The Minnesota Court of Appeals has again declared that the law making it a crime to refuse to submit to DUI testing is constitutional.
The Court ruled today (pdf) in the case of Tarah Louise Fichtner of Hermantown, who was stopped and arrested in 2013 after she failed two of three field sobriety tests but refused a breathalyzer test.
The Court of Appeals cited a Minnesota Supreme Court ruling earlier this year — it occurred after Fichtner’s arrest — that said a breath test is constitutionally permissible as a search incident to arrest, and a person “does not have a fundamental right to refuse a constitutional search.”
But Judge John Rodenberg threw out second degree DWI charges against her, ruling that the law allowing additional charges when there are children in the car of someone driving drunk counts the presence of all the children as a single crime, not an individual count for each child.

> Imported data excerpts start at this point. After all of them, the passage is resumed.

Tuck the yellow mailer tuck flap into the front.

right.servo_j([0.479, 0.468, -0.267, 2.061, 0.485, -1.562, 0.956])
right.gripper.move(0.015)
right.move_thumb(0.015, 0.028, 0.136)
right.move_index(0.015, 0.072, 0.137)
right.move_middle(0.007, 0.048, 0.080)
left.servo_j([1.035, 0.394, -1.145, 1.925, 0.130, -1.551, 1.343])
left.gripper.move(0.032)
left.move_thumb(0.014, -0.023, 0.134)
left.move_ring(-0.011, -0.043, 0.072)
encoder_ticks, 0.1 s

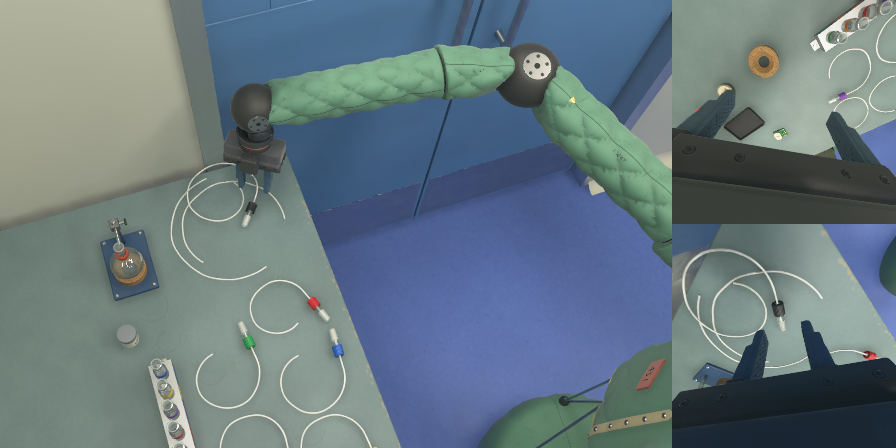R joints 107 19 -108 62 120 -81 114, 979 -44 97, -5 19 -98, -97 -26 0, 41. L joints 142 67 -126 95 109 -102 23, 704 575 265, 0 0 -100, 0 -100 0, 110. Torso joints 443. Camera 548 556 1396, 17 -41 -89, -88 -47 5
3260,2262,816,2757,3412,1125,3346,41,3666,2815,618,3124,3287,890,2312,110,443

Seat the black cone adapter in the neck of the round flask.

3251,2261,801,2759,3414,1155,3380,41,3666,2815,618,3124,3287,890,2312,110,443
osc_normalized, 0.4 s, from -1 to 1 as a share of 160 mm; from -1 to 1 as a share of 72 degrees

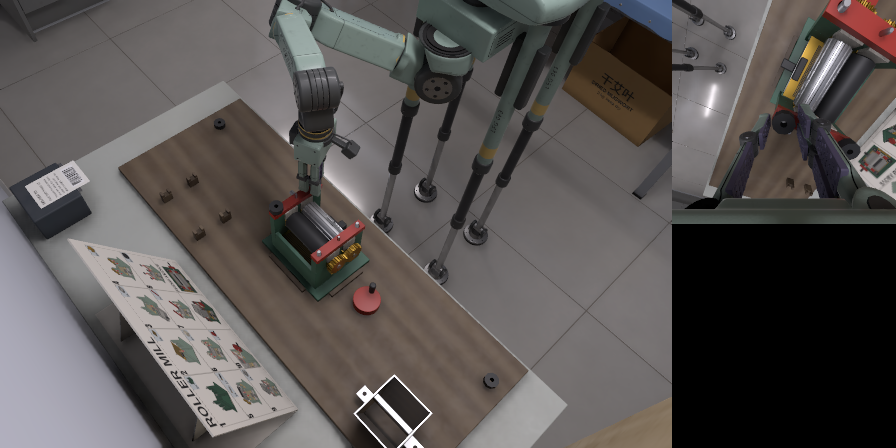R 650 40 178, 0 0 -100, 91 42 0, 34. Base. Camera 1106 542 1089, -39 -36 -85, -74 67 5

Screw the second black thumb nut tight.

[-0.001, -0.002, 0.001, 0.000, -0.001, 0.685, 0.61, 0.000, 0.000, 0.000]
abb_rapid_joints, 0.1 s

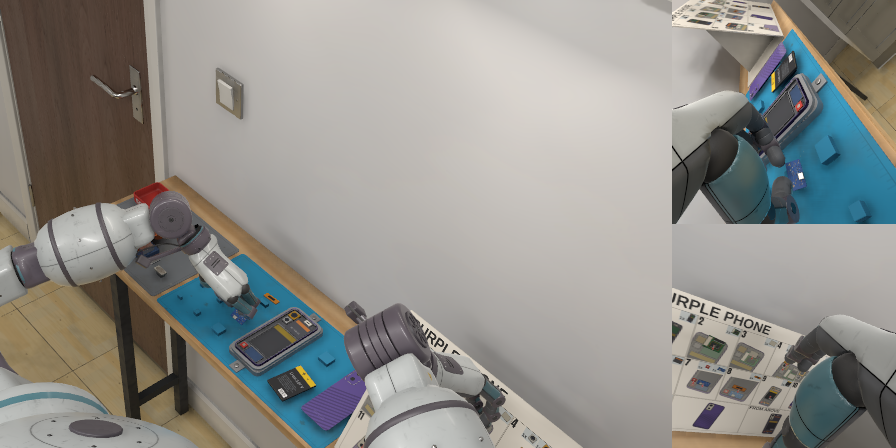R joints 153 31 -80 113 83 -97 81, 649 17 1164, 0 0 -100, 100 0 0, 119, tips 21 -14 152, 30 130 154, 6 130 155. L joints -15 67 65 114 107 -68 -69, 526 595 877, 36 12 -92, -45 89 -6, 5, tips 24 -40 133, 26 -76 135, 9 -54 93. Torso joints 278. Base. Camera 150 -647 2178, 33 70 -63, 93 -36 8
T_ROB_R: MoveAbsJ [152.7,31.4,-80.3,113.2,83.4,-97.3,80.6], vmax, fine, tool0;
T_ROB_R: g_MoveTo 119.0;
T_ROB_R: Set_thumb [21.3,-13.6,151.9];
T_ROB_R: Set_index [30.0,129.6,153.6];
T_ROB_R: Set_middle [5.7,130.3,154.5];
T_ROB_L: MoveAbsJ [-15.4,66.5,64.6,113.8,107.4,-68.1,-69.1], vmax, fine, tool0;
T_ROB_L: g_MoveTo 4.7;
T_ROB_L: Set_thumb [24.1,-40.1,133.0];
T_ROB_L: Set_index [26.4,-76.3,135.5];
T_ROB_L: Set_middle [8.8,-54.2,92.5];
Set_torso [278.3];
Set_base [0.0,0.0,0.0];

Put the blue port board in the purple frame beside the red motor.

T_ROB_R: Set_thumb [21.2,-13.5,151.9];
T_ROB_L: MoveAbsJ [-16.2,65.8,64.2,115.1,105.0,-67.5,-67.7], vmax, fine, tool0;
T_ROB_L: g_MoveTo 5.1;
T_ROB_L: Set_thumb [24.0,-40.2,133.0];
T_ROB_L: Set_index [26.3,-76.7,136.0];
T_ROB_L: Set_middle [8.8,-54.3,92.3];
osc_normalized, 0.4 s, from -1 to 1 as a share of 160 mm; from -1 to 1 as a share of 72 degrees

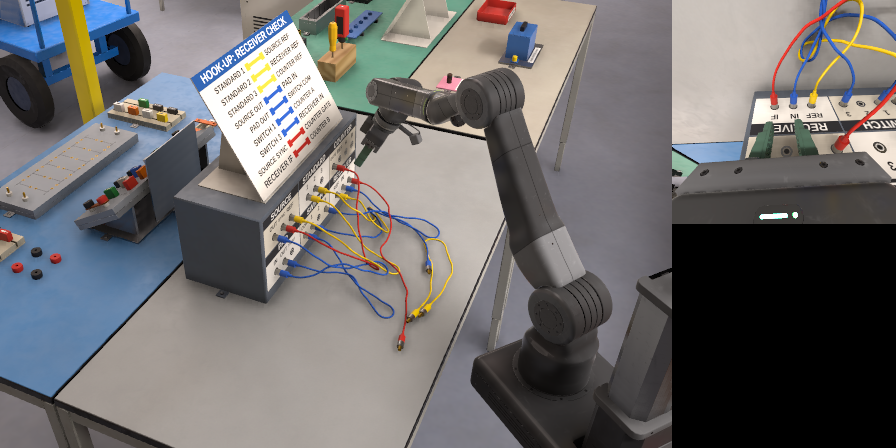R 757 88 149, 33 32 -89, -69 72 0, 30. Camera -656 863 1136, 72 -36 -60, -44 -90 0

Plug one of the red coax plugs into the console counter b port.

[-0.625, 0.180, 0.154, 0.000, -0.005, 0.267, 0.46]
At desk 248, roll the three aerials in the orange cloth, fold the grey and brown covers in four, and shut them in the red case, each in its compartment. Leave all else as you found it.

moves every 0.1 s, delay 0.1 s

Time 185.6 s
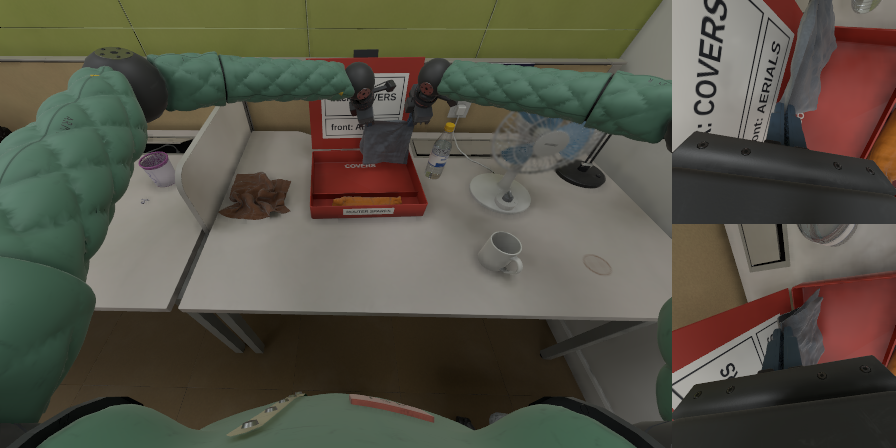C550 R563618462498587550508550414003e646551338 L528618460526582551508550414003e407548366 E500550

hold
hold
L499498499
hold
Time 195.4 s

“The statute plainly states that the presence of ‘a child’ in a vehicle in which the driver is impaired is an aggravating factor,” he wrote in today’s opinion. “We conclude that the plain language of the statute provides that the presence of either a child or multiple children may constitute only one aggravating factor. Multiple children present in a vehicle cannot be deemed multiple, stackable aggravating factors.”
Rodenberg ordered the case back to district court where Fichtner will be sentenced on third-degree DWI instead.
Both are gross misdemeanors in Minnesota. Third-degree DWI requires a 30-day jail sentence or 8 hours of community service for each day sentence.